Machine learning came out of the field of artificial intelligence (AI). It is the process of computers having the ability to learn from experience. For instance, software is coded with a generic algorithm that it can build upon.

As technology continues to evolve, machines can now learn from inputs. We need machine learning to filter through and analyze massive sets of complex data. Specific types of machine learning algorithms include:

  • Unsupervised learning (Discovering the rules, and groupings of data, without the corresponding output)
  • Supervised learning (Learning from previous examples)
  • Reinforcement learning (Learning through a series of rewards and punishments)

In addition, examples of machine learning at work include:

  • Facial recognition
  • Predicting the weather
  • Medical patient diagnosis
  • Filtering emails

Only five decades ago, machine learning was considered science fiction. Famous writers, from Jules Verne to George Lucas, had the bright imagination to humanize artificial entities.

In 1952, IBM's Arthur Samuel created a program to play checkers. Samuel played with the program so often that it was able to improve with each consecutive game. It was Samuel who first coined the term "machine learning." [Rosenblatt, Frank. "The perceptron: a probabilistic model for information storage and organization in the brain." Psychological review 65.6 (1958): p. 386.]

Today, machine learning has become embedded technology many of us take for granted in our daily lives.

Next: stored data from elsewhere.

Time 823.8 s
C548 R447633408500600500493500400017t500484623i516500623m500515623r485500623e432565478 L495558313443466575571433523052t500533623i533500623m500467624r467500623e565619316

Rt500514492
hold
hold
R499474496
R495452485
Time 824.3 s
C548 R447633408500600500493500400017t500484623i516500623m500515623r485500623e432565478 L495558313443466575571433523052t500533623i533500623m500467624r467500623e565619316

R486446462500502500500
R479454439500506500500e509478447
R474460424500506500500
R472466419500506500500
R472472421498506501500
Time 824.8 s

There are many industries that currently use machine learning to help improve their daily processes.

Through machine learning, businesses can move ahead of descriptive and predictive analytics to prescriptive analytics without a hitch. Keep reading to learn more.

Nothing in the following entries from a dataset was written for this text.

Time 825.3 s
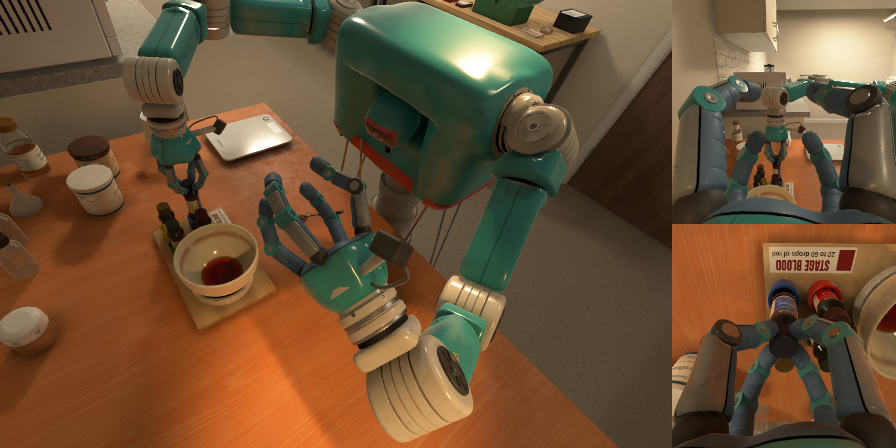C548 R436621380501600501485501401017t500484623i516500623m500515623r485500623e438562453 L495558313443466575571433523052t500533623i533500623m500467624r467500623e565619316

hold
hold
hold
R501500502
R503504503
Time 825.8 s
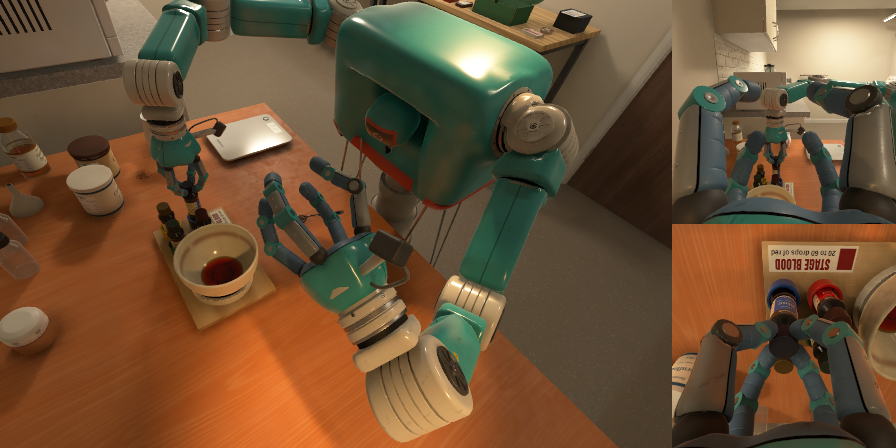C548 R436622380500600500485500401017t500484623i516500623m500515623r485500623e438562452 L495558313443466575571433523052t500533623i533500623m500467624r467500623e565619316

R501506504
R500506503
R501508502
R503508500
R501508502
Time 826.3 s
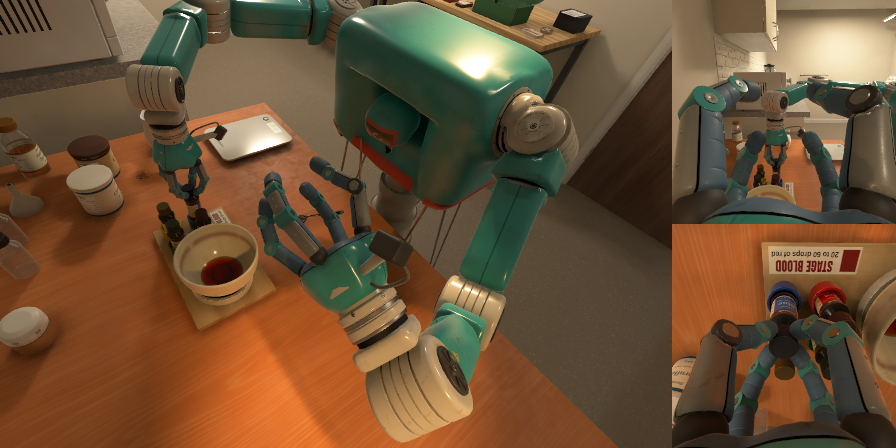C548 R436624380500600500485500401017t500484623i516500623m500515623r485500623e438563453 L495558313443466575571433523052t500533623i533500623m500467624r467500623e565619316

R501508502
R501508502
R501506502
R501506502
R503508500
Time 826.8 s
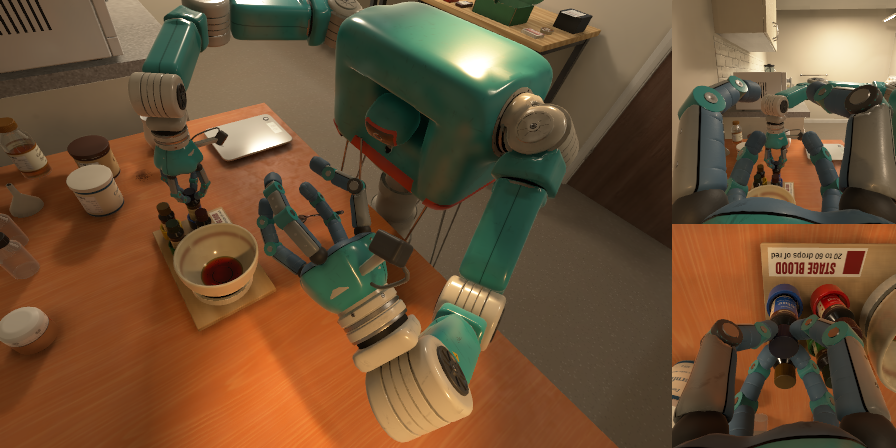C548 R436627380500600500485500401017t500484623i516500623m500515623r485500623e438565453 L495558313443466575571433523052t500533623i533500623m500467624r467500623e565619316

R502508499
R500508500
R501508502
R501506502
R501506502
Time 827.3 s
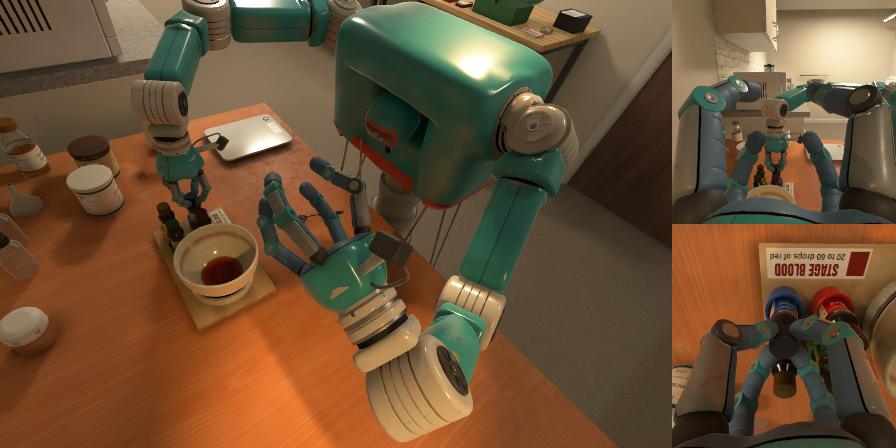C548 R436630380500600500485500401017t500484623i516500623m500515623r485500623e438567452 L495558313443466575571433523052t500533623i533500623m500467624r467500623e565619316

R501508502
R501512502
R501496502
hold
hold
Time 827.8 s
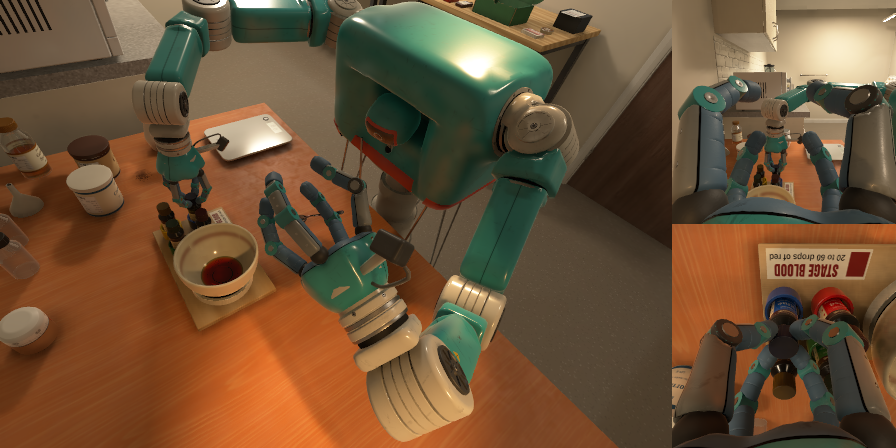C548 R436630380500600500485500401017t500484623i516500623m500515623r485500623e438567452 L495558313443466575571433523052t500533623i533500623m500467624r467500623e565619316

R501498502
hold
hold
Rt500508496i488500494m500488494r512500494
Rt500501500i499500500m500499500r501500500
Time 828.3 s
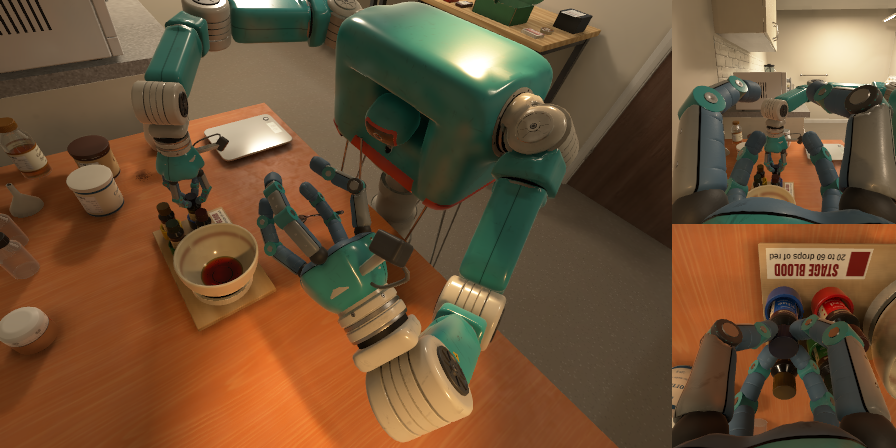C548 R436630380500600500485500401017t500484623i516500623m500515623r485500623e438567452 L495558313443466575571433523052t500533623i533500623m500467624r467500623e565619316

Whether marketers work in the B2C or B2B fields, they are now utilizing machine learning to grow their audiences and personalize their messages to make them much more relevant. To start, many marketers are realizing machine learning provides a gold mine in terms of competitor analysis. Through software, using machine learning, marketers can track the conversions made through the experiences their competitors provide.

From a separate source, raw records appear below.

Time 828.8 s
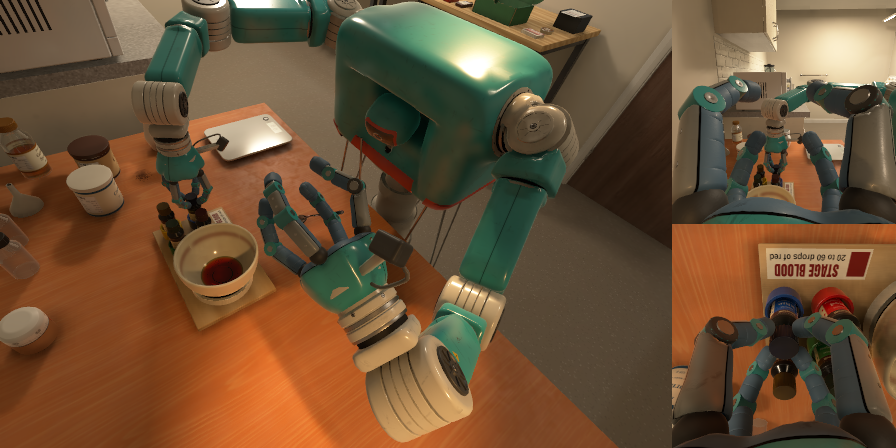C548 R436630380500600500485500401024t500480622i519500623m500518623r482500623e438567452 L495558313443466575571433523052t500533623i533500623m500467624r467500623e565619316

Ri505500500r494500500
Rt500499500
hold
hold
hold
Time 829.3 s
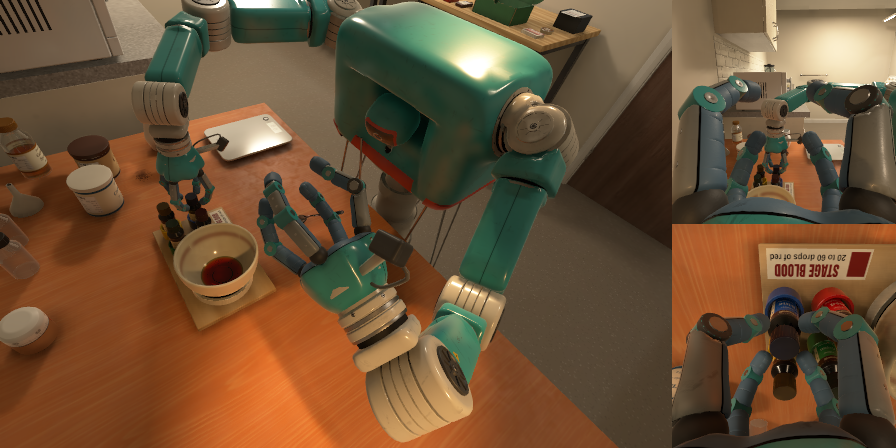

Some say competitors are the best friends you can have. As a result, it is critical to keep an eye on what your competitors are doing to ensure you will always have a place in your industry. With machine learning, marketers are given an in-depth view of what works for their competitors. Even with mounds of data, machine learning is helping marketers to get through it all.

Another way marketers are currently using machine learning is through social listening. Today's markets are consumer-driven. These customers want to be seen, heard, and understood.

Naturally, there just aren't enough hours in the day to try to understand every single prospect or customer on social media. Instead of spending thousands of hours combing various platforms, marketers are using machine learning instead.

In addition, marketers are using machine learning to decipher complex algorithms when deciding how to optimize their marketing content. Machine learning software can help marketers figure out how to set the tone for their messages and decipher the specific words that will best resonate with their target audience.


Agriculture is another industry moving fast into the future with the help of machine learning algorithms. For instance, machine learning is being used to forecast the weather for chosen locations. It is also being used to figure out if machinery can access remote fields.

Then, there are options to find out whether pests are prominent based on environmental surroundings.


Since the construction industry is vital to the growth of any nation, it won’t be left out of the machine learning revolution. On any given day, a construction project can be embedded with hundreds of change orders and thousands of issues.

But machine learning is now being used to help teams determine the most critical tasks that need attention ASAP. Machine learning is also being used for safety monitoring, finding safety hazards, and identifying issues such as missing materials or equipment.


Manufacturing is process work that drives innovation. During the manufacturing process, companies are always trying to determine the specific factors — such as quality and efficiency — that will drive commercial success. Thanks to machine learning, the hours needed for the process have been cut significantly.

According to a study by McKinsey & Company, machine learning has helped to reduce annual maintenance costs of industrial equipment by 10% through predictive maintenance.

Machine learning has also helped to reduce scrap rates in the semiconductor manufacturing industry. Furthermore, according to PwC, machine learning will contribute to a 31% growth rate for connected factories over the next five years. [p. 48, PDF]

Plus, manufacturers are using machine learning to improve product availability while decreasing any errors made in supply chain forecasting.


Machine learning is driven by data consumption, and there are so many manual processes used in healthcare. The good news is machine learning is helping to drastically improve workflows and the data compiled into electronic medical records.

With machine learning, healthcare practitioners can use the power of data-driven analytics. As a result, they are able toincreasetreatment options while optimizing medical resource efficiency.


In our modern times, we store most of our data on computers and various devices. Sensitive data could be saved on disks, local servers, or on the cloud. Moreover, massive amounts of data are transmitted every day across networks to other devices.

For these reasons and more, cybersecurity is critical in an age where cyber-attacks are growing by the second. It is welcome news that machine learning is helping to improve the cybersecurity industry.

Despite many advancements in cybersecurity technologies, there are still challenges to overcome. Machine learning is providing the answers to those obstacles. For example, machine learning algorithms can use models of behavior to make predictions about future security threats.

Final Thought

As you can see, there are many fantastic ways machine learning is used behind the scenes for multiple industries. If you notice an industry becoming much more efficient, then it's a safe bet it’s using machine learning.